Sophos has identified two campaigns conducted by the groups STAC5143 and STAC5777, leveraging Microsoft Teams to infiltrate organizations for data theft and ransomware distribution.
Sophos initiated its investigation of these incidents in November and December 2024. Both groups utilize their own Microsoft Office 365 accounts to prepare their attacks, exploiting default Teams settings that permit external users to contact employees within targeted organizations.
STAC5143 and STAC5777 employ similar tactics. The attack begins with a large-scale spam campaign—sending up to 3,000 emails per hour—to overwhelm employees’ inboxes and create a false sense of urgency. Following this, the attackers initiate contact through Teams, impersonating IT support personnel and persuading victims to grant access to their devices.
Once access is obtained, the hackers deploy malware using legitimate Microsoft services such as Quick Assist and Teams. By leveraging employee accounts, the attackers gain entry to additional systems through VPN, RDP, and Windows Remote Management.
STAC5143 focuses on automation, utilizing Java Archives (JAR), Python scripts, and remote resources like SharePoint to deliver backdoors. In one attack, JAR files were identified extracting archives containing malicious code and executing commands via PowerShell, effectively bypassing Windows’ standard security mechanisms.
In contrast, STAC5777 relies on manual techniques. Cybercriminals use Quick Assist to gain device access and then manually install malware. The group has been linked to the Black Basta ransomware, which was successfully blocked during one of the incidents.

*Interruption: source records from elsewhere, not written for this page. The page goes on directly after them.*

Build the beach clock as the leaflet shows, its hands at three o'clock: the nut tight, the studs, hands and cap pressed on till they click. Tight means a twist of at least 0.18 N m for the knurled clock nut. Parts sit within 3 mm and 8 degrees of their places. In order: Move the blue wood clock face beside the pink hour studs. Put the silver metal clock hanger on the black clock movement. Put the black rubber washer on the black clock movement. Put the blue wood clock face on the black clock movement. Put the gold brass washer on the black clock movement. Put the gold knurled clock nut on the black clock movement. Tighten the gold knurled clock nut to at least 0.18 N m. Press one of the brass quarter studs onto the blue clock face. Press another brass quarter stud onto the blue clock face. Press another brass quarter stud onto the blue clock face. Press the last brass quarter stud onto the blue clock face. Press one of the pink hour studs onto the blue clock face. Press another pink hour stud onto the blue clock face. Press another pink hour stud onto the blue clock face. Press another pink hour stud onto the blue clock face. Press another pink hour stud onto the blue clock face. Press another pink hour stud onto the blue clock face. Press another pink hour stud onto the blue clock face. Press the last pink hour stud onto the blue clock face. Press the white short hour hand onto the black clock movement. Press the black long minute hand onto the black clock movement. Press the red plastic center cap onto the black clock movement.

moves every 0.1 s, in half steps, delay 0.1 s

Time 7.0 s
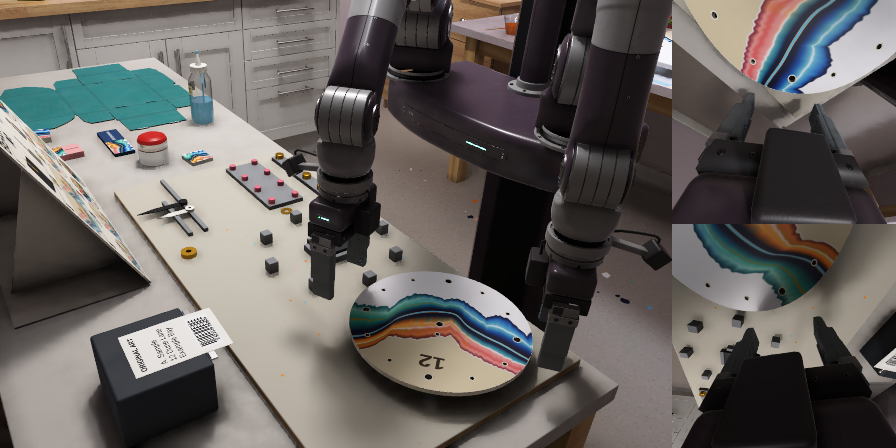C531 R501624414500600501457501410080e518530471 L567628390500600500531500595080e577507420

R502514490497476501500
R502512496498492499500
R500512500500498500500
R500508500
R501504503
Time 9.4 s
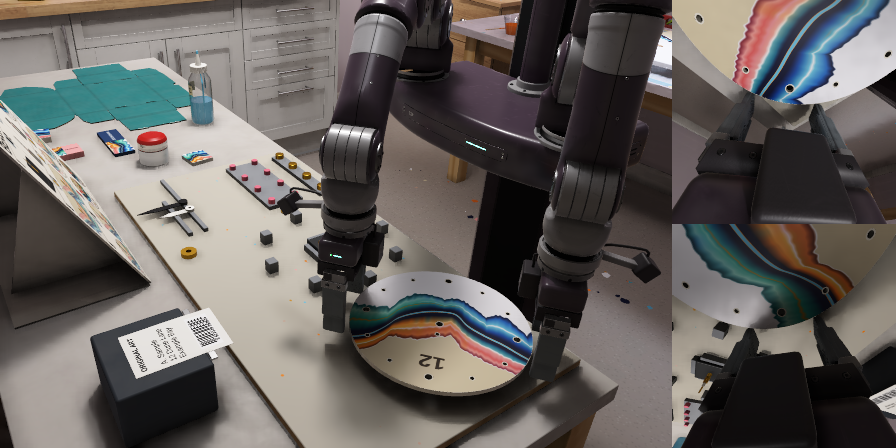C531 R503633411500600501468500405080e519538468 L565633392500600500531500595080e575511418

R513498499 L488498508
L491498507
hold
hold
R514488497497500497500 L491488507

Sophos warns that the use of Microsoft Teams and other services poses a security risk in the absence of proper configuration. To safeguard against such threats, organizations are advised to:
- Restrict the ability to connect to Teams from external domains.

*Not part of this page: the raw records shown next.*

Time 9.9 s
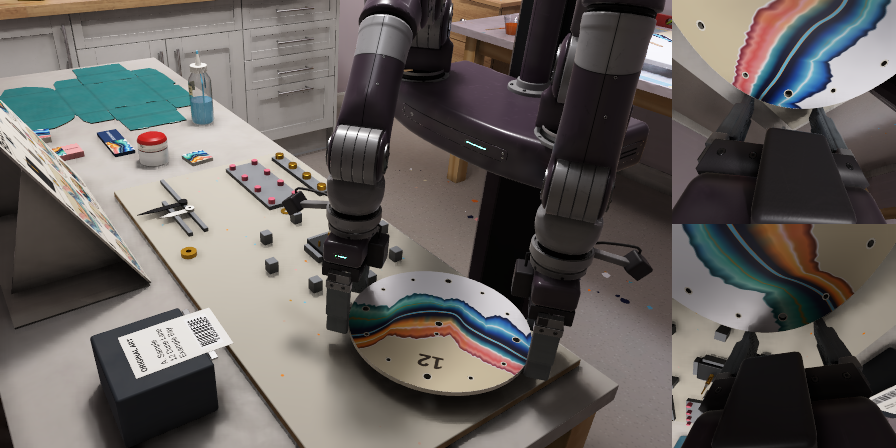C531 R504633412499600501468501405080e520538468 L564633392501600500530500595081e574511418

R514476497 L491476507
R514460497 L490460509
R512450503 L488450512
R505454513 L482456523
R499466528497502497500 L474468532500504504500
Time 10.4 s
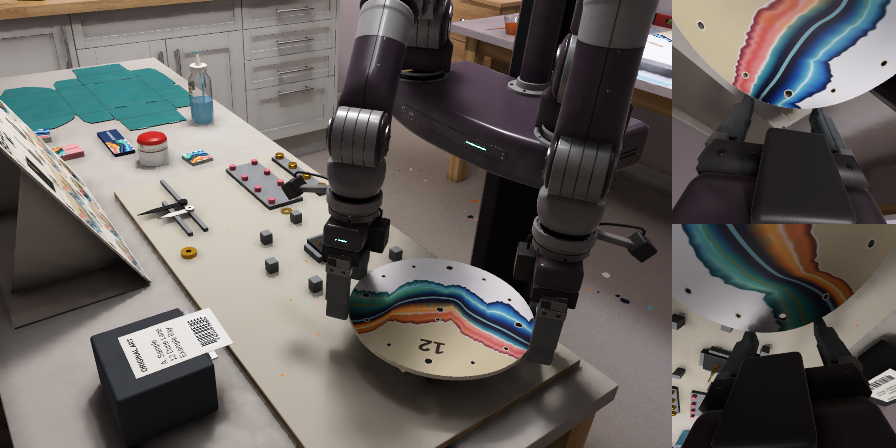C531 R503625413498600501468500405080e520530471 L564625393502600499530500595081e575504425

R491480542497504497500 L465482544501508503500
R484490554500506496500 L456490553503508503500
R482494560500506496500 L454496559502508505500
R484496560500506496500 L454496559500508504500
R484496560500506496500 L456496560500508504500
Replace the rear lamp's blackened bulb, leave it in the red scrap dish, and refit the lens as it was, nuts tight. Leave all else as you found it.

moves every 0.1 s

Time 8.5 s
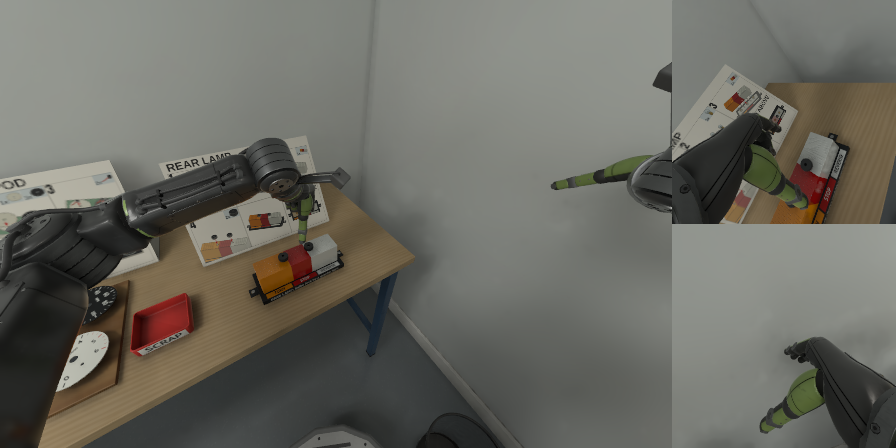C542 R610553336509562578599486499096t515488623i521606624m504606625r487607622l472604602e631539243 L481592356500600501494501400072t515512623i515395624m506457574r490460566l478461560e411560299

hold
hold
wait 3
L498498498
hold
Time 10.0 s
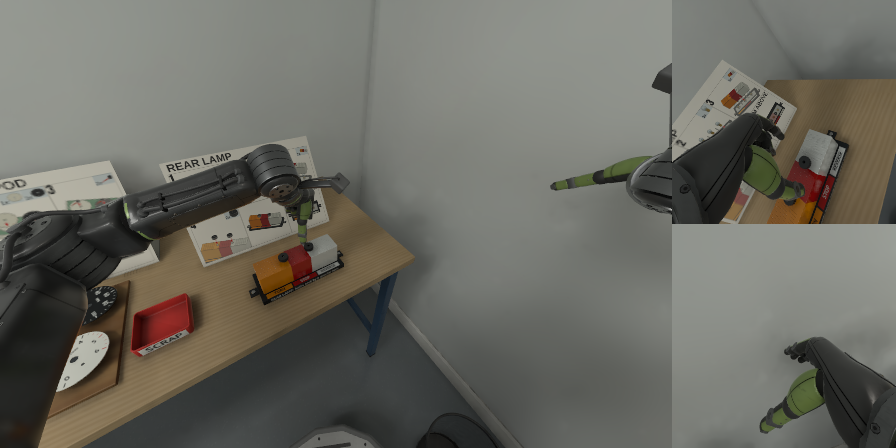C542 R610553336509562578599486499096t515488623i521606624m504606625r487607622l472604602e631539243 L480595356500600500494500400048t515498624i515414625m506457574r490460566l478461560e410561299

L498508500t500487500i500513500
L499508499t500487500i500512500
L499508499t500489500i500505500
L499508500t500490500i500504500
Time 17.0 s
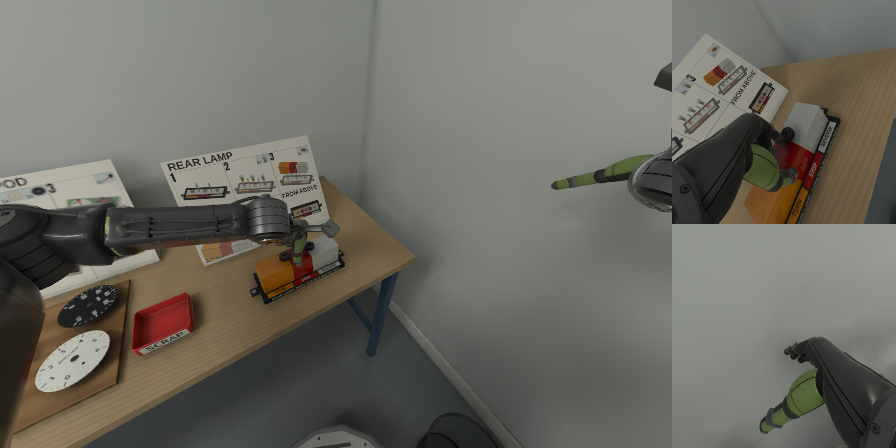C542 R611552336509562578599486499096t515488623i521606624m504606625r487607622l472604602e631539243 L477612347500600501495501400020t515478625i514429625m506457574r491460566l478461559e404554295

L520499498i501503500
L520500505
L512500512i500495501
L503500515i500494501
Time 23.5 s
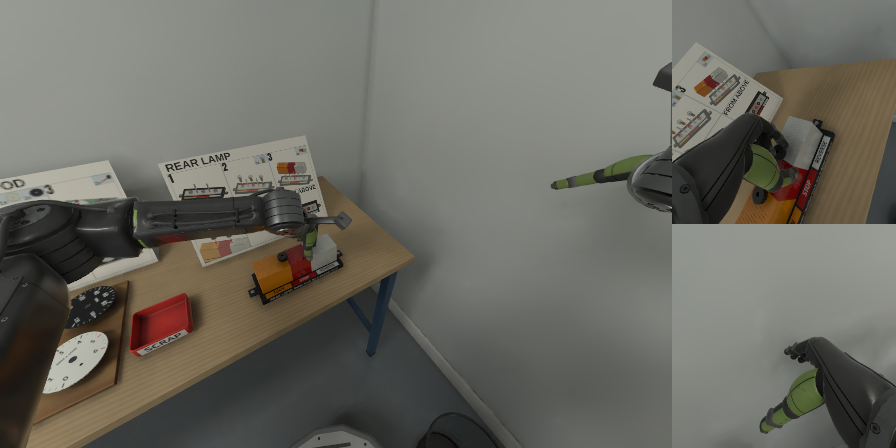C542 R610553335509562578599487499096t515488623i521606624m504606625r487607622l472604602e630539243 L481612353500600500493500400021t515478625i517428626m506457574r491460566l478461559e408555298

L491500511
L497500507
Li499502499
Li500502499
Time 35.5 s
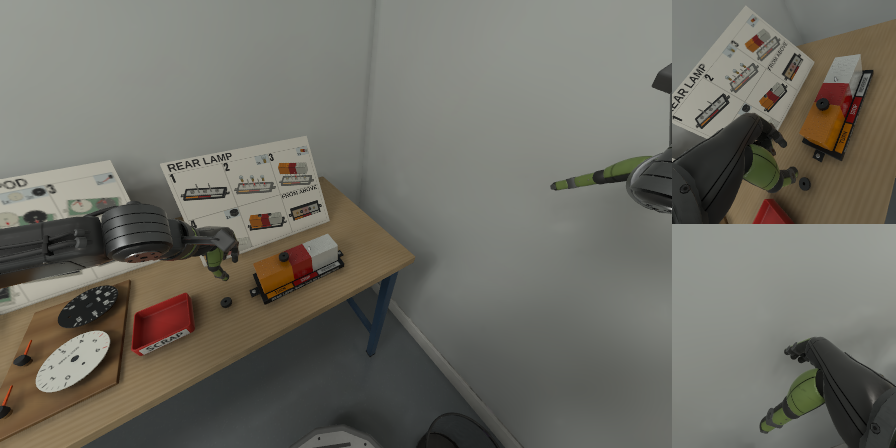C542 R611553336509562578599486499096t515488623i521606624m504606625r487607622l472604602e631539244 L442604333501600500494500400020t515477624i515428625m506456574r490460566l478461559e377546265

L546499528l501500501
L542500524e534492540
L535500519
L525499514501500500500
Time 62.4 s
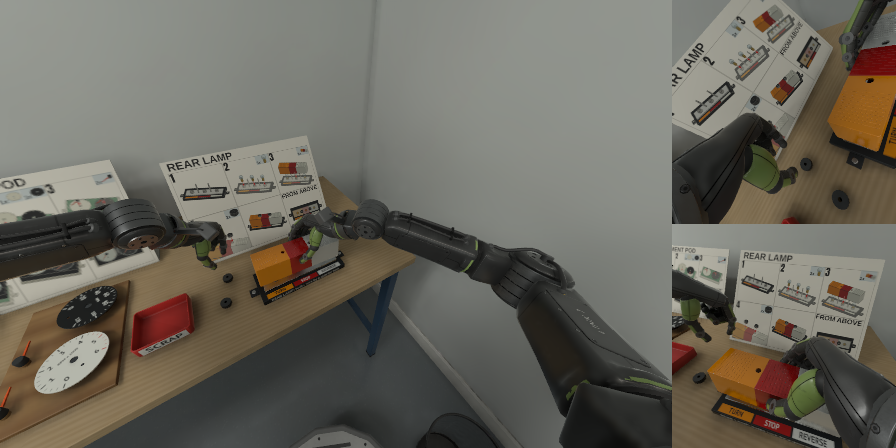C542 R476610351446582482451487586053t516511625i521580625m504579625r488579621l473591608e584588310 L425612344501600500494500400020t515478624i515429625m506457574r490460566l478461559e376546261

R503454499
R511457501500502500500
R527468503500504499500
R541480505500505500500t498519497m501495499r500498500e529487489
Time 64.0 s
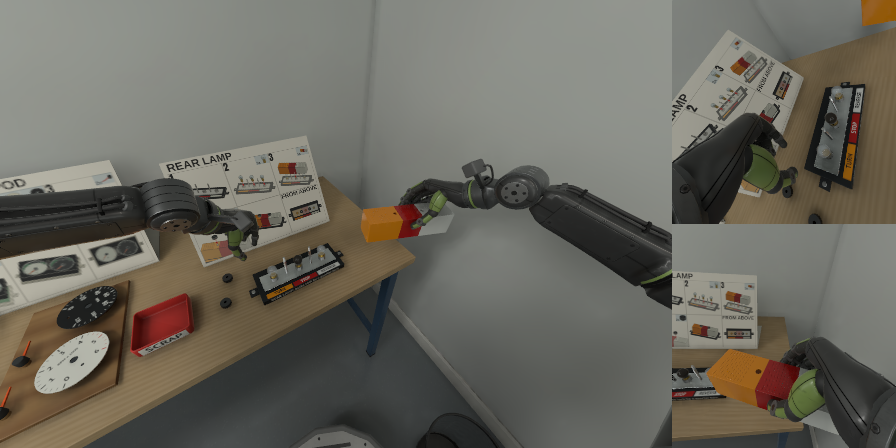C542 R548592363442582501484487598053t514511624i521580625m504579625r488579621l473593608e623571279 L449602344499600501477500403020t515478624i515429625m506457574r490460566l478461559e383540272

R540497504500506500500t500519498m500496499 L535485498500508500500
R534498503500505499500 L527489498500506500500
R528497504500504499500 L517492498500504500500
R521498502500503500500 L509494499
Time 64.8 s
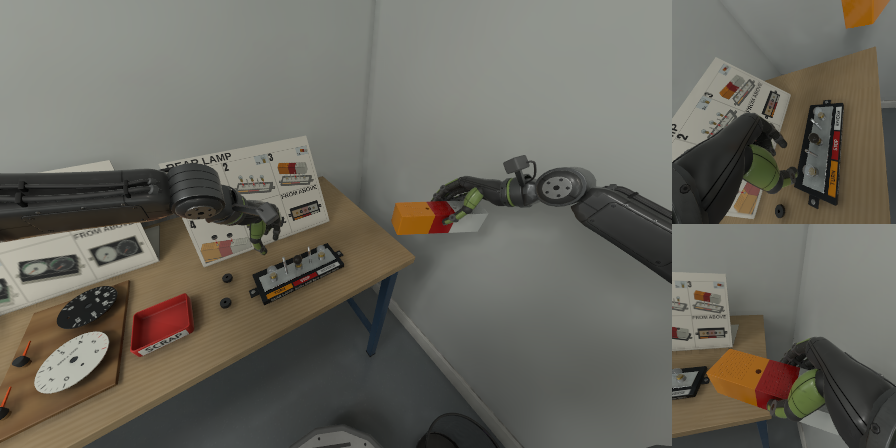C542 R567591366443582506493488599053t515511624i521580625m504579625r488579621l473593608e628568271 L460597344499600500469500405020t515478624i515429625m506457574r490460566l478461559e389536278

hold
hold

- Disable the use of Quick Assist unless explicitly required by company policy.
- Integrate Office 365 with a security monitoring system.
- Train employees to increase awareness of potential threats.
These cyberattacks highlight how threat actors adapt their strategies by exploiting legitimate services to compromise systems. Sophos continues to analyze the activities of STAC5143 and STAC5777, urging all organizations to implement additional security measures proactively.